Evolution of Massive Scalar Fields in the Spacetime of a Tense Brane Black Hole

TL;DR

This paper investigates how massive scalar fields decay in the spacetime of a higher-dimensional black hole with a tense brane, revealing that increased brane tension accelerates decay, supported by numerical analysis.

Contribution

It provides a detailed analysis of scalar field decay in tense brane black hole spacetimes, including numerical confirmation for five- and six-dimensional cases, highlighting the effect of brane tension.

Findings

Scalar fields decay via oscillatory inverse power-law behavior.

Higher brane tension leads to faster decay of scalar fields.

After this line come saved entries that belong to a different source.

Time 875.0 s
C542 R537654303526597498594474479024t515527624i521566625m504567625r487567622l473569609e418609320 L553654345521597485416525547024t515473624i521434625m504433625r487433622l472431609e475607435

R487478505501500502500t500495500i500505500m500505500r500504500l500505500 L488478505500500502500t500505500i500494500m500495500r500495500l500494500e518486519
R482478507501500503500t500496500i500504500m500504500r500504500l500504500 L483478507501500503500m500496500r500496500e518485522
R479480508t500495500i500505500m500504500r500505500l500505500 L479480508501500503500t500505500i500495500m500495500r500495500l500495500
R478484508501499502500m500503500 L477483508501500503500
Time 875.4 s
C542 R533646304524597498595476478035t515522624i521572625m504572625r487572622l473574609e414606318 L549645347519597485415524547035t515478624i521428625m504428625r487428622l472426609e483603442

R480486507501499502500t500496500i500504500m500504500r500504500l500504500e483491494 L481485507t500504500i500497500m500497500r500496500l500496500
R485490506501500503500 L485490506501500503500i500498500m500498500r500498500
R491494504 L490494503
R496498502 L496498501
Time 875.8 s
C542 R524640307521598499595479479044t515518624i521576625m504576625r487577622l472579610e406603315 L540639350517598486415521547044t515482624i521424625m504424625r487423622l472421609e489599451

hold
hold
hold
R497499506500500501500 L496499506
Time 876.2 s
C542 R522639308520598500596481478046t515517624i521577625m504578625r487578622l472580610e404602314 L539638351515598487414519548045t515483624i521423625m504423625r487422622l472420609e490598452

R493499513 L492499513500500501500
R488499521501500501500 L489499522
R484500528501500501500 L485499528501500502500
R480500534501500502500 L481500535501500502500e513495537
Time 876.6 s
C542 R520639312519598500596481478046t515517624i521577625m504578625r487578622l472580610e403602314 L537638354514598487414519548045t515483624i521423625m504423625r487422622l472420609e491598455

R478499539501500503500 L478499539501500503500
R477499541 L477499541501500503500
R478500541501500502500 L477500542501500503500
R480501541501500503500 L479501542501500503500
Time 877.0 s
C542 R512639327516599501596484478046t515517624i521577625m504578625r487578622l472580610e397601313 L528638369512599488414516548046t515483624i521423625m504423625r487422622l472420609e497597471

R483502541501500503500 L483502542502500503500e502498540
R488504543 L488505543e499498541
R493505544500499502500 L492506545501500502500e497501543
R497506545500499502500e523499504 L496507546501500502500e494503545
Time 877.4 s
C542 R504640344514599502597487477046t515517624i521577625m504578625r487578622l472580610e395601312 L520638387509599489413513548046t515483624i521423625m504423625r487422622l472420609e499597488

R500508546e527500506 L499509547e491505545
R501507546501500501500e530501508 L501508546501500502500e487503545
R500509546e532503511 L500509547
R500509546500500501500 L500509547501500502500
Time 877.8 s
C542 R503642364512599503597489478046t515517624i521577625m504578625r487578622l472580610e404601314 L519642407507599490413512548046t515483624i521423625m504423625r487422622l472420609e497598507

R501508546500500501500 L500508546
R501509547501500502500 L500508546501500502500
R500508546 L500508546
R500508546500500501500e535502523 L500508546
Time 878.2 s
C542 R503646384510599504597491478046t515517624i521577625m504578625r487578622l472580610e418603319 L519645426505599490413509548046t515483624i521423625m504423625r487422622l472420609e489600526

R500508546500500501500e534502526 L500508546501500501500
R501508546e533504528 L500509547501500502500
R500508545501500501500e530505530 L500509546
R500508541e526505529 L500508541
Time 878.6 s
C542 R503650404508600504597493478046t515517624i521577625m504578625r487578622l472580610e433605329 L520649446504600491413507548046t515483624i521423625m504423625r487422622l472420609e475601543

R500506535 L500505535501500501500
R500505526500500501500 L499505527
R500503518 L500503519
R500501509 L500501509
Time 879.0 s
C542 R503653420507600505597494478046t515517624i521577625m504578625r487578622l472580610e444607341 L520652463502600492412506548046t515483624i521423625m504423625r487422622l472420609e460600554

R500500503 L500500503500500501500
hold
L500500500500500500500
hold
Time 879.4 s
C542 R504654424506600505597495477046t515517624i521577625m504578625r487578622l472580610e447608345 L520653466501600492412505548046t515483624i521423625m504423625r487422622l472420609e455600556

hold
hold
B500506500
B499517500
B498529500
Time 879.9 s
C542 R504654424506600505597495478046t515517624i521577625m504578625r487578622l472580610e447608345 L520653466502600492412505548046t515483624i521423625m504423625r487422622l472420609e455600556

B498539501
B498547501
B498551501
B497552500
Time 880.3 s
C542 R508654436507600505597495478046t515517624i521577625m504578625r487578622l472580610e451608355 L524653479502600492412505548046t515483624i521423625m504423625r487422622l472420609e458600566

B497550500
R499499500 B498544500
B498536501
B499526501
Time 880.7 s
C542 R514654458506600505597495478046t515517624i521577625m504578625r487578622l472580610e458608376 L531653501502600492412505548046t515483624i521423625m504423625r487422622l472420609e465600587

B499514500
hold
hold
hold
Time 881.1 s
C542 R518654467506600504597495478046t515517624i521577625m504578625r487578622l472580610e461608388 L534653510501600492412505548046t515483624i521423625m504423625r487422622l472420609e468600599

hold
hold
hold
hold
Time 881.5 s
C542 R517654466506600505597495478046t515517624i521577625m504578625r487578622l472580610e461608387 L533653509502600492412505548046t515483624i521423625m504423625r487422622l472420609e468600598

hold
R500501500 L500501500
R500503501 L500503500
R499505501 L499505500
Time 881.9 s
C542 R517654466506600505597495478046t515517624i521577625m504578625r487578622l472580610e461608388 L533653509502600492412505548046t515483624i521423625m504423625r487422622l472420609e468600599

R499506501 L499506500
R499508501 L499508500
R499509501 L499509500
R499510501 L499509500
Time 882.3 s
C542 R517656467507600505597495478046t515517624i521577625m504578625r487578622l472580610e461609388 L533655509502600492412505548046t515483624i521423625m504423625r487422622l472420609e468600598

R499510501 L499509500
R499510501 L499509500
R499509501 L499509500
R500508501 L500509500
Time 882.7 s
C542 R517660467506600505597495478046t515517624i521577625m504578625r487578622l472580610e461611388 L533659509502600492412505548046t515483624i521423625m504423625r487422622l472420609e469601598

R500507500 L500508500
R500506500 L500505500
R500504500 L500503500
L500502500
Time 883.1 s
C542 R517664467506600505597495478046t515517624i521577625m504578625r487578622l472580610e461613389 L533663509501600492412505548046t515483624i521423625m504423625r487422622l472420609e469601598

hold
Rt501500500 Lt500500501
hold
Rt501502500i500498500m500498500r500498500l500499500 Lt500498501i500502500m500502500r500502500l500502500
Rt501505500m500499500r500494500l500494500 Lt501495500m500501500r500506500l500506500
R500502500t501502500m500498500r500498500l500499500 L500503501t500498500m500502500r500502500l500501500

Numerical results confirm analytical predictions.

Abstract

In the spacetime of a $d$-dimensional static tense brane black hole we elaborate the mechanism by which massive scalar fields decay. The metric of a six-dimensional black hole pierced by a topological defect is especially interesting. It corresponds to a black hole residing on a tensional 3-brane embedded in a six-dimensional spacetime, and this solution has gained importance due to the planned accelerator experiments. It happened that the intermediate asymptotic behaviour of the fields in question was determined by an oscillatory inverse power-law. We confirm our investigations by numerical calculations for five- and six-dimensional cases. It turned out that the greater the brane tension is, the faster massive scalar fields decay in the considered spacetimes.